Mengenal Putera, Organisasi pada Masa Pendudukan Jepang
Dikutip dari buku Horizon Ilmu Pengetahuan Sosial 5B Kelas 5 Sekolah Dasar yang ditulis oleh Sudjatmoko Adisukarjo & Rini Ningsih (2007: 23), Jepang mendirikan organisasi Putera pada tanggal 9 Maret 1943. Organisasi tersebut dipimpin oleh Ir. Soekarno, Drs. Moh. Hatta, Ki Hajar Dewantara, dan K. H. Mas Mansyur, yang kemudian dikenal dengan “Empat Serangkai”. Tiga tujuan Jepang membentuk putera adalah:
Menggerakkan tenaga rakyat untuk membantu Jepang dalam aksi militernya.
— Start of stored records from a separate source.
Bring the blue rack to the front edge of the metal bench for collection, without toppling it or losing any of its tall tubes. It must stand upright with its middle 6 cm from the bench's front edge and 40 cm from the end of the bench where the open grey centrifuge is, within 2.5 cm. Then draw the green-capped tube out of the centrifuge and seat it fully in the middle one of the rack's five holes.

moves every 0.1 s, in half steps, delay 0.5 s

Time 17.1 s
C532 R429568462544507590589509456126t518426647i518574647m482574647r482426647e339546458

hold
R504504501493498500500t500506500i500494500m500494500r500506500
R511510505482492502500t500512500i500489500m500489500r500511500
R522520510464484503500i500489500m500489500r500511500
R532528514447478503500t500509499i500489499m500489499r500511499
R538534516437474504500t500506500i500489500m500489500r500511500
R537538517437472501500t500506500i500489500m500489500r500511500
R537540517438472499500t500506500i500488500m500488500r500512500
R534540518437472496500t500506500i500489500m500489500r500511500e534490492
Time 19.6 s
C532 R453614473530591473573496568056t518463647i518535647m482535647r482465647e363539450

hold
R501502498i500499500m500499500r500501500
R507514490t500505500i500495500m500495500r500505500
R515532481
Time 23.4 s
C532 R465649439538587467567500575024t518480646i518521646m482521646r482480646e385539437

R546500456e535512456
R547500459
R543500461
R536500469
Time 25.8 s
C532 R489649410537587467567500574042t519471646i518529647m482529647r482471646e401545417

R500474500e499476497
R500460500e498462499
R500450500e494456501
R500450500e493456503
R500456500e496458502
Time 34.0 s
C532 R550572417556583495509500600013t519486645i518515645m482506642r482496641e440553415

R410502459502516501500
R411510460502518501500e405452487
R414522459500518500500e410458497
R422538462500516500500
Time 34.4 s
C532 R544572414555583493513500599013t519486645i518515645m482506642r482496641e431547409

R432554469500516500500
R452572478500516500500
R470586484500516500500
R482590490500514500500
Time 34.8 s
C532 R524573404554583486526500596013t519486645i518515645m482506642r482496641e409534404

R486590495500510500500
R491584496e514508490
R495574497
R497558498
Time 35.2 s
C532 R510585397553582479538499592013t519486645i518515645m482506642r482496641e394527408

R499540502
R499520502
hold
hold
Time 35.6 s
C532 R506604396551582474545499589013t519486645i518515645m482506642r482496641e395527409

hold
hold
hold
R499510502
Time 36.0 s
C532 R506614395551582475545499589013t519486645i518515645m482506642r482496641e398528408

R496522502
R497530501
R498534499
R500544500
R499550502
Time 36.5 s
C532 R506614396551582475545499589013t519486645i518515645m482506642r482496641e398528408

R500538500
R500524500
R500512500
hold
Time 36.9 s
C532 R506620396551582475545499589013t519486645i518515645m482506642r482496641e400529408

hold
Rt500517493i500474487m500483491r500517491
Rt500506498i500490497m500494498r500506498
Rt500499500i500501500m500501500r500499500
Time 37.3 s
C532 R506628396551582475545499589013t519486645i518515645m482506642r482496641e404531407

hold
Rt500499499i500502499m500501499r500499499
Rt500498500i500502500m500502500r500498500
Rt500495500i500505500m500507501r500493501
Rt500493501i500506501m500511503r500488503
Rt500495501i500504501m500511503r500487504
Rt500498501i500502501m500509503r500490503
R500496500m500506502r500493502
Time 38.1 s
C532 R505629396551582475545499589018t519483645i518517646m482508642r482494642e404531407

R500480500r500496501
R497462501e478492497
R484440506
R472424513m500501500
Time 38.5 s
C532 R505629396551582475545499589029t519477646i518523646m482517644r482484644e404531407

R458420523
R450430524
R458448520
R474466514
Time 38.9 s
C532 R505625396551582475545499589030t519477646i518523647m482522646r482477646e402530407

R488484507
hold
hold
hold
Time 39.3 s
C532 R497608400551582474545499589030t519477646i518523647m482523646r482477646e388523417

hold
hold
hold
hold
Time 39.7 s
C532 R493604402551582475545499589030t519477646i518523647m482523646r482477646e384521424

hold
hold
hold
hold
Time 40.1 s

Menghimpun kembali kekuatan rakyat yang telah dihancurkan Belanda sebelumnya, agar rakyat Indonesia dapat membantu Jepang di perang Asia Pasifik atau Perang Dunia II.
Membujuk kaum nasionalis dan intelektual agar menyumbangkan tenaga dan pikirannya kepada pemerintah Jepang.
Walaupun tujuan awal Jepang mendirikan organisasi Putera adalah untuk menarik simpati masyarakat Indonesia, namun Putera justru digunakan untuk memelihara perjuangan bagi kemerdekaan Indonesia oleh para pemimpin Indonesia. Organisasi Putera hanya dijadikan sebagai kedok agar aktivitas kaum nasionalis Indonesia tidak dikekang oleh Jepang.
Melihat perkembangan Putera yang memberikan banyak dampak terhadap semangat kebangsaan pemuda Indonesia, maka Jepang kemudian membubarkan organisasi ini pada tahun 1944. Tujuan Jepang membentuk putera adalah menggerakkan tenaga rakyat untuk membantu Jepang dalam aksi militernya. Semoga informasi di atas bermanfaat! (CHL)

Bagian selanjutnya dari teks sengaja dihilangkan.